Maud Caillaux entend donc dépoussiérer la banque. En charge du marketing, elle table aussi sur une communication moderne. Green-Got est très actif sur les réseaux sociaux.Le logo, un petit renard prénommé Echo, a d’ailleurs été choisi par ce biais-là.

« On fait beaucoup de choses avec notre communauté. Ce projet est très ambitieux, donc on s’est dit, plutôt que de n’être que trois soyons 1000, 10 000, 100 000. Aujourd’hui, on est plus de 200 000. Ils choisissent avec nous des projets. On est vraiment sur une co-création. On croit beaucoup à l’intelligence et à la force du collectif », s’enthousiasme la cofondatrice de Green-Got. Sur les réseaux Instagram, TikTok ou encore LinkedIn, Green-Got fait beaucoup de vulgarisation. « On va essayer de rendre plus compréhensibles et attractives des notions de finance et d’écologie qui quelques fois sont soit pas du tout connues, soit très mal comprises. » Des décryptages accompagnés, évidemment, d’une publicité pour Green-Got.

Maud Caillaux elle-même s’est en partie intéressée à l’écologie via internet.  J’ai eu la chance d’évoluer toute ma jeunesse dans la nature, à la campagne, avec un papa qui nous a beaucoup éveillées sur le vivant. Mais, au niveau vraiment de la crise climatique, j’ai eu très peu d’éducation. C’est en écoutant des podcasts de Jean-Marc Jancovici, d’Aurélien Barrau, que j’en ai compris l’importance, que s’est s’imposée à moi l’idée d’absolument tout faire pour essayer de changer ça. »

La nature est aussi son échappatoire. « Je peux vraiment rester devant un arbre pendant une heure à regarder les feuilles bougées sous une jolie lumière, celle de 5h avant le coucher du soleil. » Elle fuit Paris lorsqu’elle le peut pour retrouver la campagne bourguignonne où elle a ses racines.

« Le courage des Iraniennes est d’une inspiration folle »

Une partie de ses racines car Maud Caillaux est franco-iranienne.Elle a d’ailleurs suivi à distance les manifestations en Iran, manifestations déclenchées par la mort de Mahsa Amini après son arrestation par la police des mœurs.

« Je suis absolument impressionnée par le courage de ces femmes, confie-t-elle. J’espère de tout mon cœur que j’aurais pu et que je pourrai l’avoir un jour, même si j’en doute.

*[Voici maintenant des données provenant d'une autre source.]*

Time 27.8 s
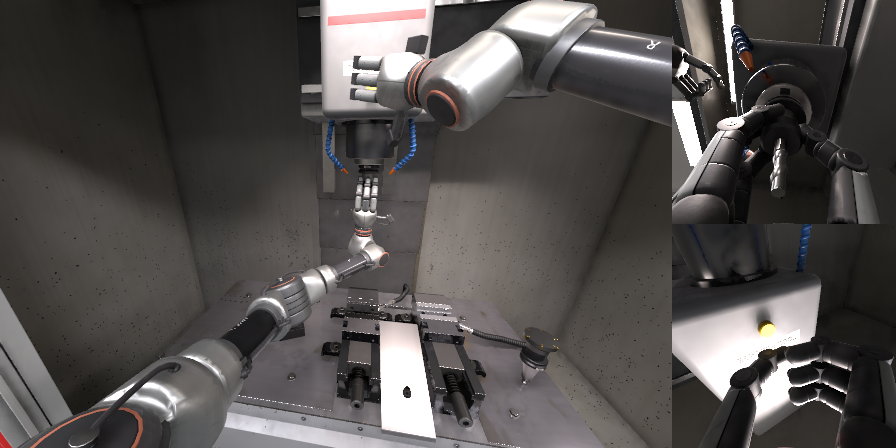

Je suis extrêmement fière de faire partie, d’une certaine manière en tout cas, de cette lignée de femmes dont le courage est d’une inspiration folle. »

Elle affectionne d’ailleurs une citation de Mark Twain : « Ils ne savaient pas que c’était impossible, alors ils l’ont fait ». Maud Caillaux aime se la répéter : une manière de se donner du courage.